Costain provided transport to the church and refreshments for the people attending the service on Thursday, many of whom were visibly moved by the event.

People who had come from surrounding villages to pay their respects stood solemnly forming the congregation in the ancient churchyard and a shared responsibility to those laid to rest to give them a peaceful re-burial resonated silently.

Rev’d Dr Stephen Wigley, Chair of the Wales Synod of the Methodist Church in Britain led the service as he read Psalm 121 followed by Rev’d Catherine Lewis with a reading from Revelation 21. V1-7.

As we sang ‘Love Divine’, the bitter wind and icy rain cleared for that moment to welcome the sun to shine upon us as we stood listening to piper John Campbell play a fitting tribute by the trench strewn with roses, and headed by a temporary wooden cross whilst Rev’d Lewis and Rev’d Bill Jones scattered the earth.

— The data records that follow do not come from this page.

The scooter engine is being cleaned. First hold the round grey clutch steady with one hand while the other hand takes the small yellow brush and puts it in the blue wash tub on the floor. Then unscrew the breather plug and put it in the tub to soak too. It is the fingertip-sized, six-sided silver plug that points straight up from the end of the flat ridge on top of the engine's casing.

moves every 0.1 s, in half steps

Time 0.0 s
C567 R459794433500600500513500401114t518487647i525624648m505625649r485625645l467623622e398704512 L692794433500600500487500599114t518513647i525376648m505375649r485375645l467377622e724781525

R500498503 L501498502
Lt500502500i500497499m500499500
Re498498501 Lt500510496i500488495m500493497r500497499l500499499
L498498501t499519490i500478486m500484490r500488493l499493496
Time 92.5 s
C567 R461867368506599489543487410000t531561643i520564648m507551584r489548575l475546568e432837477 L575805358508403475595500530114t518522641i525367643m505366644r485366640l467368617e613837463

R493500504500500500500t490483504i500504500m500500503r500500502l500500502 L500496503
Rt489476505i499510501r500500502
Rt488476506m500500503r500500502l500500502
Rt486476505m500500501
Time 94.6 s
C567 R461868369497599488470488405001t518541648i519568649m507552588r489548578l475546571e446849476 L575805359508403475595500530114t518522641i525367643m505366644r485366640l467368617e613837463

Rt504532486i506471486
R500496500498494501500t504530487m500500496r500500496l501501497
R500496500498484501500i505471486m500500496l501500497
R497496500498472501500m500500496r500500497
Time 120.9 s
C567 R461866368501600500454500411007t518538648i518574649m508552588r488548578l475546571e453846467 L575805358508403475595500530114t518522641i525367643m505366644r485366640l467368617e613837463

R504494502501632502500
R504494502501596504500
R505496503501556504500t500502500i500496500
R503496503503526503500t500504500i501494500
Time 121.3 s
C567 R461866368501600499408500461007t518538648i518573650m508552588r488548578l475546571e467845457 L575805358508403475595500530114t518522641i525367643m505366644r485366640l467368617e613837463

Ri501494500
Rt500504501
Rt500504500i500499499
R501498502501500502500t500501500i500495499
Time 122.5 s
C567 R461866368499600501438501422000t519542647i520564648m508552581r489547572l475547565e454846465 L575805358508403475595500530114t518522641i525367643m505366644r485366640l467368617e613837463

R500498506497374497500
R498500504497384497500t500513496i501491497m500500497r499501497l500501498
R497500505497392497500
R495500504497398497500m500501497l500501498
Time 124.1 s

The original remaining headstones will eventually be placed on the graves, along with a stone memorial for all the unknown who lie there.

After so many years of being hidden out of sight, blanketed by dense overgrowth and ivy, so long nameless and overlooked we pray these souls can now rest in peace no longer hidden in this beautiful forever resting place high up on the hill with the Welsh mountains that they were born in surrounding them.